3. - Dalla descritta condotta omissiva colposa discende l'obbligo risarcitorio solidale ex art. 2055 - 1 co. c. civ. dell'ente convenuto gestore della struttura sanitaria ove venne eseguito il trattamento terapeutico, e dello stesso convenuto dott. Pe. (che come non è stato specificamente contestato rivestiva la qualità di Dirigente del Reparto di ortopedia e traumatologia dell'Ospedale di Manduria all'epoca dei fatti di causa ed ebbe in cura l'At.), in base ai principi ed al regime probatorio della responsabilità contrattuale. Secondo consolidata giurisprudenza di legittimità, il ricovero di un paziente in una struttura (pubblica o privata) deputata a fornire assistenza sanitaria avviene sulla base di un contratto tra il paziente stesso ed il soggetto gestore della struttura, e l'adempimento di tale contratto, con riguardo alle prestazioni di natura sanitaria, è regolato dalle norme che disciplinano la corrispondente attività del medico nell'ambito del contratto di prestazione d'opera professionale; con la conseguenza che il detto gestore risponde dei danni derivati al paziente da trattamenti sanitari praticatigli, alla stregua delle norme di cui agli art. 1176 e 2236 c.c. ed in forza dell'art. 1228 c. civ., nell'ipotesi in cui a fondamento della richiesta di risarcimento vi sia l'affermazione di un errore tecnico dei medici preposti al trattamento. Il positivo accertamento della responsabilità dell'ente gestore della struttura di ricovero deriva pertanto dalla responsabilità colposa del medico esecutore dell'attività che si assume illecita o inadempiente (in tal senso ex multis Cass. 24 maggio 2006, n. 12362; id. 13 aprile 2007, n. 8826; id. 14/6/2007 n. 13953). Nell'ipotesi di specie sussiste il rapporto di preposizione di cui all'art. 1228 c. civ. poiché non è stato contestato che il trattamento diagnostico e terapeutico colposo sia stato eseguito da personale inserito nella struttura sanitaria del Presidio Ospedaliero di Manduria di cui il dott. Pe. era Dirigente; mentre sarebbe spettata al medico convenuto o alla struttura di appartenenza la prova, in concreto non fornita, che la prestazione si fosse svolta in modo diligente e che gli esiti dannosi o sfavorevoli fossero da attribuire ad un fattore imprevisto o imprevedibile (Cass. 9/2/2010 n. 2847; id. 16/1/2009 n. 975).

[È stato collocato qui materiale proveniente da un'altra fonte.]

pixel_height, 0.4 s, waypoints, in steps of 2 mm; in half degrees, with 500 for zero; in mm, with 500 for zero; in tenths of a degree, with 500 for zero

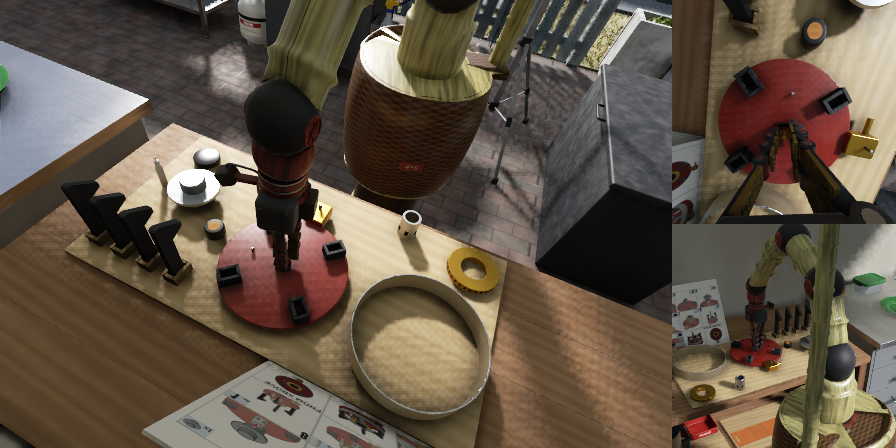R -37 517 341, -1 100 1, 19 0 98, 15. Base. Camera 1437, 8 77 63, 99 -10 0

4. Accertati gli elementi soggettivi ed oggettivi dell'inadempimento, occorre liquidare il danno subito dall'At. in relazione immediata e diretta rispetto a questo. E' opportuno richiamare sul punto taluni principi tratti dalla pronuncia di Cass. s.u. 11/11/2008 n. 26972, intervenuta sul tema. Il danno non patrimoniale di cui parla, nella rubrica e nel testo, l'art. 2059 c.c., si identifica col pregiudizio determinato dalla lesione di interessi inerenti la persona non connotati da rilevanza economica. L'art. 2059 c.c. non delinea una distinta ipotesi di illecito civile ma è norma di rinvio alle leggi che determinano i casi di risarcibilità del danno non patrimoniale.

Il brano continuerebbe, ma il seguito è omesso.